Introduction to Federated Learning

There are over 5 billion mobile device users all over the world. Such users generate massive amounts of data—via cameras, microphones, and other sensors like accelerometers—which can, in turn, be used for building intelligent applications. Such data is then collected in data centers for training machine/deep learning models in order to build intelligent applications.

However, due to data privacy concerns and bandwidth limitations, common centralized learning techniques aren’t appropriate—users are much less likely to share data, and thus the data will be only available on the devices.

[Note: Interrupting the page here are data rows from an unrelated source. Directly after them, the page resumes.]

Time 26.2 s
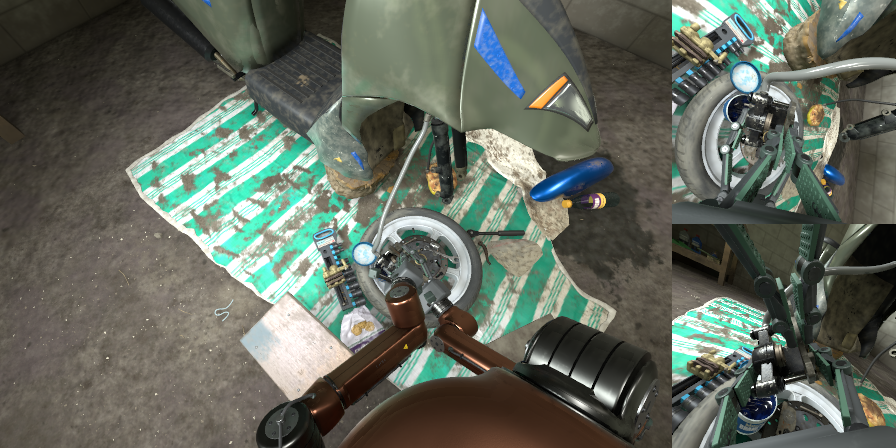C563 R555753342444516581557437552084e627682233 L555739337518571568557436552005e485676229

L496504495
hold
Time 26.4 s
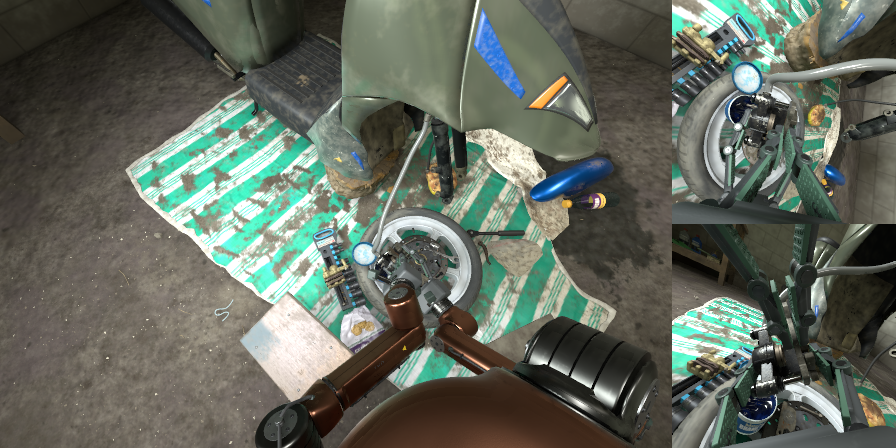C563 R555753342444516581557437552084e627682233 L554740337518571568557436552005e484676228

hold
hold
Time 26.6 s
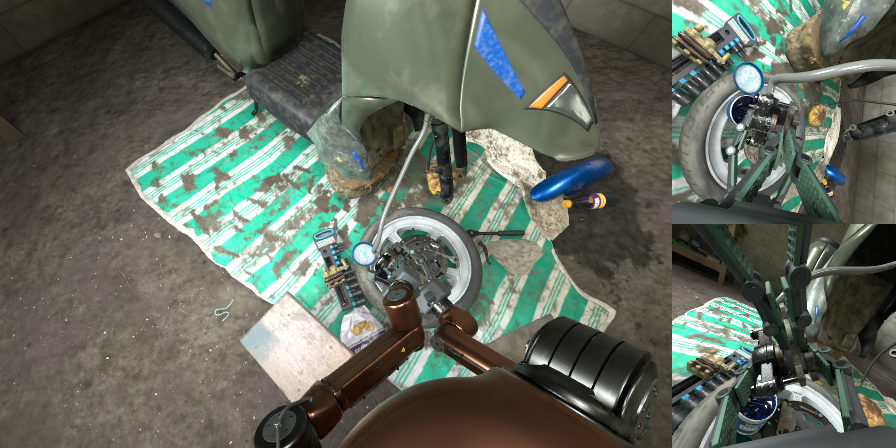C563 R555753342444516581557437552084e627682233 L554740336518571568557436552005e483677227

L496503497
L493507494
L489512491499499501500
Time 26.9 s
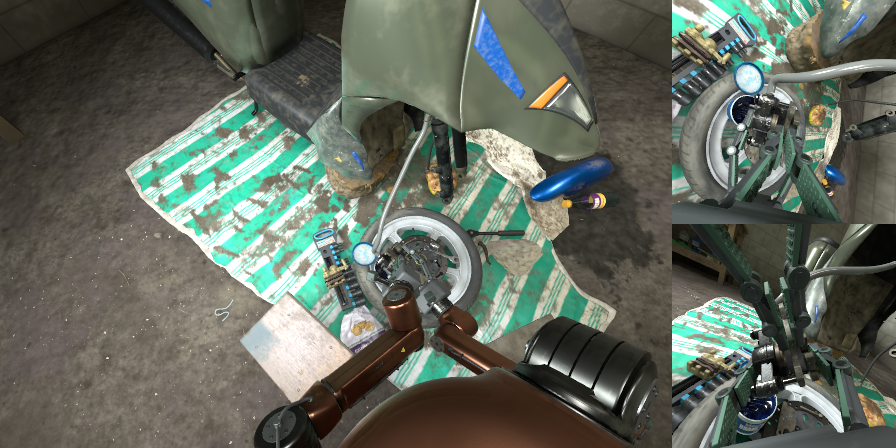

This is where federated learning comes into play. According to Google’s research paper titled, Communication-Efficient Learning of Deep Networks from Decentralized Data [1], the researchers provide the following high-level definition of federated learning:

The outline of the article is as follows:

Data is Available Everywhere
What is Federated Learning?
Steps for Federated Learning
Properties of Problems Solved using Federated Learning
Federated Averaging Algorithm

Let’s get started.

Data is Available Everywhere

Living in the data era, data is a primary requirement for building intelligent applications. From where and how to get the data, then? The good news is that data is available everywhere—the bad news is that much of said data is inaccessible.

Mobile, embedded, and sensor-laden IoT devices are major sources of data nowadays. Being used frequently by its users and available by hand all time, mobile devices are the primary source of data.

According to a recent GSMA Mobile Economy report, the number of mobile users reached 5.2 billion in 2019 and was expected to increase to 5.8 billion by 2025. Out of the 5.2 billion mobile users, there are 3.8 users connected to the internet.

This means a couple of things. Internet connectivity is an indication of increased data generation, and that users will be in need of intelligent applications to have better experiences. Due to the existence of smart buildings, the report also shows that 12 billion IoT devices are available in 2019 and expected to increase to 24.6 billion devices by 2025.

According to a Pew Research Center report, the majority of such mobile devices are smart. The following figure shows a number of countries and the percentage of the adults who use smartphones:

The existence of such large numbers of data generators means data is indeed available everywhere. Each click by a mobile user adds more data about what interests the user and thus can be used to build intelligent applications with better UXs.

To make use of the users’ private data without revealing their privacy, federated learning comes into action.

What is Federated Learning?

Federated learning is a new type of learning introduced by Google in 2016 in a paper titled Communication-Efficient Learning of Deep Networks from Decentralized Data [1]. Besides the definition mentioned at the beginning of the article, let’s add more explanation of federated learning.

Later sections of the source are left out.